Ergani’de 12 bin yıllık olduğu bilinen, birinci ziraî faaliyetlerin başladığı yerlerden biri olarak kabul edilen ve neolitik devranın izlerini taşıyan Çayönü Zirvesi’nde, 3 sandık mezar daha bulundu. Bu mezarların geçen yıl bulunan 5 bin yıllık sandık mezarın devam niteliğinde olduğu belirtildi.

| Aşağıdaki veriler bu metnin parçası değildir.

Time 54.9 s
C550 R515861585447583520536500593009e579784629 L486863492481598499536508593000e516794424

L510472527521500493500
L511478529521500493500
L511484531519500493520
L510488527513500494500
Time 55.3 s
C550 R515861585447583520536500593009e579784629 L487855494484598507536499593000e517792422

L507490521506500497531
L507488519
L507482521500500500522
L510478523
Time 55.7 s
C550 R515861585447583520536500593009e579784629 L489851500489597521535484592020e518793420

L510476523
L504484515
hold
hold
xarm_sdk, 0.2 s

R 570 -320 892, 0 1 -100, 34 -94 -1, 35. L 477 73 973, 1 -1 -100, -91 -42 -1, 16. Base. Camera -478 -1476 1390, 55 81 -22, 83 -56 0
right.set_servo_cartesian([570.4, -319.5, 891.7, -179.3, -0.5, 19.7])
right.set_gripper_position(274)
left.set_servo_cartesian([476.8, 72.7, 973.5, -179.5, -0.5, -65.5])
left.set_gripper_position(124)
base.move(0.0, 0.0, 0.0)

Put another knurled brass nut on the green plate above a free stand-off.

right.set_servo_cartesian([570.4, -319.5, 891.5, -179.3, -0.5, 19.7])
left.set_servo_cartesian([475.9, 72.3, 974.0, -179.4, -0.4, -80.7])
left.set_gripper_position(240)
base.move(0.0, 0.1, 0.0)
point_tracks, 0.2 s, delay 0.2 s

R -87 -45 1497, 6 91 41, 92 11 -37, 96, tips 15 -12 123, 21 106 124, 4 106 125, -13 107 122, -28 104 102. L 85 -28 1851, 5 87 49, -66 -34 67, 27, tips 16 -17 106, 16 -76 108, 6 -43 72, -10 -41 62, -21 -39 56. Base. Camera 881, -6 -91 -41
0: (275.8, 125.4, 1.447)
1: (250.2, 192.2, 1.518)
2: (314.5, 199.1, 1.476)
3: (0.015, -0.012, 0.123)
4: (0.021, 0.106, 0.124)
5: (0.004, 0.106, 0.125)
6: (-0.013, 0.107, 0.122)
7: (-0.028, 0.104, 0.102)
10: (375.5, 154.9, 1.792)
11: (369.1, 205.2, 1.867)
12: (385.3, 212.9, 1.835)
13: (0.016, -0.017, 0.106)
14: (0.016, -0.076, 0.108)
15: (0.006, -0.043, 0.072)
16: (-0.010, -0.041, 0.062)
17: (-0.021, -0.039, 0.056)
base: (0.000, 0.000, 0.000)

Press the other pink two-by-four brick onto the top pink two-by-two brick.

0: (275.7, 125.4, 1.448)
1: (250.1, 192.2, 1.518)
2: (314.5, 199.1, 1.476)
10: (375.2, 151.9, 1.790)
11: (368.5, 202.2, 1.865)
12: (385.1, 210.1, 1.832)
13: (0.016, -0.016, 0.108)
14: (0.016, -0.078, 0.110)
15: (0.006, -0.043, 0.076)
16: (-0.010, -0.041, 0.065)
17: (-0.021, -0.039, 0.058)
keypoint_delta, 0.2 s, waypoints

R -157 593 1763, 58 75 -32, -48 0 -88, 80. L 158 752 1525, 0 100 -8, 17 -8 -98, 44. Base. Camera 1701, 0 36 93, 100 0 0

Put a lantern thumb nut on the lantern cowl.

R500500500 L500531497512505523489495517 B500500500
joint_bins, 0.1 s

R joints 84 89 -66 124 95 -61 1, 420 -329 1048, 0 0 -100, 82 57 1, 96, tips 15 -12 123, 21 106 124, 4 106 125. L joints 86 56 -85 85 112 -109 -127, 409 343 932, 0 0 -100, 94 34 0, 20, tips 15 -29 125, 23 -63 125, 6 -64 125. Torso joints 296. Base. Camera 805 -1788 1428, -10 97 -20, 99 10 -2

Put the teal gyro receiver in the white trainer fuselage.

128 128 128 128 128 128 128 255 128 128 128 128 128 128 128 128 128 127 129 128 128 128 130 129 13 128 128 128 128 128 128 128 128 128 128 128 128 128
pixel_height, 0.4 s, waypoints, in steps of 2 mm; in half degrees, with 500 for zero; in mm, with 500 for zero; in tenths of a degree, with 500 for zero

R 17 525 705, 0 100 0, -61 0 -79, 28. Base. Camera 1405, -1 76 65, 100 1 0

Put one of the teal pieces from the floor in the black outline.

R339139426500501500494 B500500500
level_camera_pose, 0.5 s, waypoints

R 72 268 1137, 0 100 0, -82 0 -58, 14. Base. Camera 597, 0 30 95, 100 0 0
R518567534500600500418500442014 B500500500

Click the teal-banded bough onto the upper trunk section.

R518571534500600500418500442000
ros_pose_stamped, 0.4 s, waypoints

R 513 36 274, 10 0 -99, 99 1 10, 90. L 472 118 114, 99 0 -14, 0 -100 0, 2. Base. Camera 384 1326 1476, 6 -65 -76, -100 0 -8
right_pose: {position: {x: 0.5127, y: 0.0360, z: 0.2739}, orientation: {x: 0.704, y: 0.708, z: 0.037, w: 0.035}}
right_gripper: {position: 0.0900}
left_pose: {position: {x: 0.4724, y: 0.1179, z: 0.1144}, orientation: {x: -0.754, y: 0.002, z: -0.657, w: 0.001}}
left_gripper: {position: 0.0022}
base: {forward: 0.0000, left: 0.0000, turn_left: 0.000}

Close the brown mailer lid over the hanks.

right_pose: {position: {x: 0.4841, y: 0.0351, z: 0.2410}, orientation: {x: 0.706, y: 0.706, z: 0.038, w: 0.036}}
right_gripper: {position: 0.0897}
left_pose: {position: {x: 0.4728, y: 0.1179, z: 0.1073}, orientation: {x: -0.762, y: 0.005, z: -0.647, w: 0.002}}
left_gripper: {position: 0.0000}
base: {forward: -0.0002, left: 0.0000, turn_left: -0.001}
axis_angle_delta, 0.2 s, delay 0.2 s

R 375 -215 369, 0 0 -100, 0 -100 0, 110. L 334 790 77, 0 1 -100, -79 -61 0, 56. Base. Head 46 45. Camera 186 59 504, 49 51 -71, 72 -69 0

Prof. Dr. Aslı Erim Özdoğan başkanlığındaki hafriyat çalışmalarında ortaya çıkarılan 3 mezardan 1’i ise açıldı. İçi toprakla dolu olan mezarın antropolog eşliğinde inceleneceği, içerisindeki gereçlere nazaran de tarihlendirileceği bildirildi.
Mezarlardan birinin çok yıprandığını, bilhassa 3’üncü mezarla ilgili tarihi bilgi vermenin şimdilik erken olduğunu belirten Özdoğan, “Geçen seneye nazaran, biraz alan genişlettik. Artık 2 farklı vakit dilimi içerisinde çalışıyoruz. Milattan evvel 3’üncü bin periyodunda çalışıyoruz. 3’üncü bin yıla ilişkin geçen sene bir yapı ve onun birtakım eklentilerini bulmuştuk. Bu yapının devamını bu sene araştırdık” dedi.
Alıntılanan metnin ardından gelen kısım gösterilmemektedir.